Help

Max Planck Institute for Psycholinguistics

WebCelex Help - Restrictions screen



Within the restrictions screen one can put restrictions on the columns which one has selected. The selected columns are shown in the Columns section. Columns which have the 'hidden' status are shown in grey to indicate that they won't show up in the final output. One can also add a user defined column at this stage by pushing the Add Column button. These type of columns show up in light blue in the Columns section and can be used to perform specific functions on the static columns and display the results. Check the String or Numeric section for more info on the use of these user defined columns. Further topics are Operators, Variables, Regular Expressions, File Uploading, Special Characters and The Query Field.

The standard procedure for adding a restriction is one of the following two. The first option is to use the buttons to build a restriction. One selects the column on which to set a restriction by pressing the appropriate button and immediately thereafter selects the operation which should be performed on that column by pressing the button associated with that operation. A screen will pop up in which the needed values can be entered. By pressing Ok the restriction is added to the Query field. For instance, when one wants to display the results where the values for column one (i.e. Inl) are above 100, one presses the Inl button and the > button. The popup screen will display: 'Inl is larger than' and expects a value to be filled in into the textfield. By filling in '100' and pressing Ok, the query field contains the line (Inl > 100). By making use of the && (logical AND) and || (logical OR) buttons one can create increasingly complex restrictions. The second option to create a query is to type it directly into the Query field, but beware, the query is handed to a Perl program and therefore the query should be Perl compliant. For a short introduction into Perl syntax related to creating queries, press here.

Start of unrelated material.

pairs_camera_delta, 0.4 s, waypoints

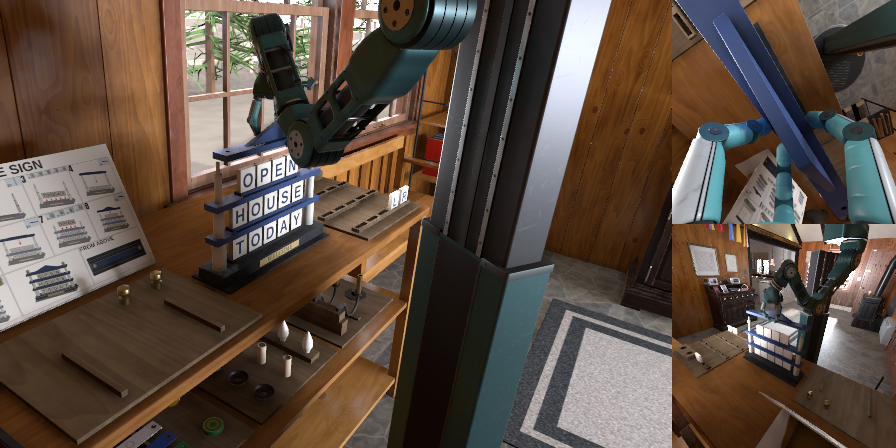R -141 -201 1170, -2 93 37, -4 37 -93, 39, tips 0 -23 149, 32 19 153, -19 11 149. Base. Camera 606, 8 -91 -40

One simple way to learn some Perl syntax is to make use of the buttons to create queries and study the resulting Perl code within the query field. Tip: if one pushes a column button twice, the name of the associated column will be displayed in the query field, helping to create queries quicker.

Operators

There are ten different operators to be found within the restrictions screen. < is equivalent to 'is less than' and displays a '<' for numeric data and 'lt' for alphabetical data within the query field. <= is equivalent to 'is less than or equal to' and displays a '<=' for numeric data and 'le' for alphabetical data within the query field. != is equivalent to 'is not equal to' and displays '!=' for numeric data and 'ne' for alphabetical data within the query field. == is equivalent to 'is equal to' and displays '==' for numeric data and 'eq' for alphabetical data within the query field. >= is equivalent to 'is greater than or equal to' and displays '>=' for numeric data and 'ge' for alphabetical data within the query field. > is equivalent to 'is greater than' and displays '>' for numeric data and 'gt' for alphabetical data within the query field. ( and ) can be used for changing operator precedence. && (logical AND) and || (logical OR) can be used to combine statements.

Variables

Variables can be added by a user. They are meant to make life easier for the user who creates very complex queries. By clicking on the Add Variable button, one can specify a variable-name and its associated value in two popup-windows. After the name and value have been specified, the page reloads and a button will appear in the Variables section containing the name of the variable. By clicking this button, its associated value will be added to the Restrictions field. These buttons are persistent, in that they reappear in different sessions. Each user can create his own variables. When a variable is present it can be removed by clicking the Delete Variable button. The expiration date for variables is one year, which means that if no changes are made in the variables section for over one year, the buttons are automatically removed.

Regular Expressions

There are five different regular expression buttons, which is admittedly a very small subset of the possible uses of regular expressions. One should check the introduction to Perl for a section on regular expressions. The match button is the standard regular expression match. If the popup screen states 'Head matches regular expression' and one fills in 'ab' into the textfield and presses Ok, the query field will contain '(Head =~ /ab/)' which evaluates to true if and only if column one contains the sequence 'ab'. The unmatch button is the negation of the preceding button and evaluates to true if and only if a sequence is not present within a column. The begins with button evaluates to true if and only if a column starts with a certain sequence and the ends with button evaluates to true if and only if a column ends with a certain sequence. The substitute button substitutes in a column every occurence of a certain sequence X for a certain sequence Y. for instance, if we substitute within 'Word' sequence 'as' for 'ce', the query field will contain '((Word =~ s/as/ce/g)||1)'. Where s/ stands for the substitution operator, 'as' is sequence X, 'ce' is sequence Y and g ensures that the substitution is global, instead of just on the first match. The sequence '||1' ensures that even if the substitution fails, the row on which the operation is performed is shown (evaluates to true). There are two extra checkboxes; 'Ignore case', which occurs in every regular expression popup screen and 'Exclude failed substitutions' which is specific for this popup screen. 'Ignore case' just does what it says; it ignores if characters are in upper- or lowercase whenever a match or substitution is performed. 'Exclude failed substitutions' only displays the rows where substitution of sequence X for sequence Y is performed. If it is inactive (default) every row is shown, including the rows where no substitution has been done.

String Functions

String functions are only available if one has added a user-defined column. These user-defined columns are meant for displaying data which is a result of operations on the static columns. For instance, if one wants to know how many times a certain sequence occurs within a column, the number of times can be shown in a user-defined column. Or if one wants to have a certain column in uppercase, one can display this uppercase form in a user-defined column. One can essentially perform any function, which does not make use of other variables (variables are not allowed for security reasons) and which fits into one statement. If a function is needed which cannot be created in this manner or if one is unsure wheather or not it can be created, one can contact the developer within the lexicon screen.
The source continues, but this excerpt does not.